Patricia M. Bissell
Two years ago I opened my Music Educators Journal and read the national standards that had been approved for the arts by the congress for America’s Schools 2000. What a shock! Content Standard number three was improvising melodies, variations, and accompaniments. What I had been teaching for years was recognized as important; it was legitimate!
I always had a problem in my piano lessons since I began at a young age. I loved to improvise! I always got yelled at about changing the music; a simple melody for me would become the basis for a composition using the entire keyboard. I was told that I was to stick to the notes. even though I told my teacher the notes as written didn’t sound complete. After studying classical piano for years as an undergraduate at a conservatory, I was encouraged to compose by a teacher. What a change of philosophy! I finally did what I always wanted to do—create my own music. I majored in composition at Yale, and received a Fulbright to study in Paris. An opportunity presented itself to me to create music for women’s gymnastics in 1968. At first I snubbed my nose at such a job because after all, I was a musician, and had nothing to do with sports! Common sense prevailed and I had the opportunity to perform and arrange music for both the Olympics in Mexico City and Munich. What I remembered, besides the many interesting and famous sports people I met was that the music played for women’s gymnastics from other countries derived from jazz and the American theater! American coaches preferred European music, not very suitable to support movement and to be audible in a large gymnasium.

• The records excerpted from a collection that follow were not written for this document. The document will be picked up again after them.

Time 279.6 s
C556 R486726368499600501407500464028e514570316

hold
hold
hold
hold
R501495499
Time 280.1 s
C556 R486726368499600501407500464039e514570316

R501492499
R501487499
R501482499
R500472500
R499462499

In the 1970’s I developed a group keyboard curriculum to enable adult students to gain an understanding of the basic elements of music, and to play the keyboard creatively within a limited period time. I wanted to teach students to improvise from the very first lesson; I wanted to rewrite the piano books I had so disliked as a child! I continued to develop my curriculum for elementary students as a teacher in the New Haven schools. Eventually I learned how music technology (computer music) could be a vehicle for teaching improvisation as part of musicianship. I have been pursuing this vision of music teaching in the New Haven schools to meet this national standard number three, my favorite one! The teaching of the musical elements of the blues has been an important part of my course; however, the improvisation associated with the blues and jazz has always been challenging for me, since I studied European music all my life. My goal in pursuing this unit is to develop depth in the understanding of the blues improvisational practices, and take this knowledge and share it with my keyboard students in a meaningful way.
The word improvise is defined as “to invent, compose, or recite without preparation . . . to make or do something using whatever you have or without arranging it or planning it in advance . . . play music, speak, or act without set music or words, using. . . . imagination instead.”(1) This word could also be said to mean unforeseen, deriving from the Latin word
provisus
, to foresee. In simple words, one could say to improvise means to make-up as you go along. As an important factor in the blues philosophy of poetry and music, improvisation will be the focus in my unit about the blues.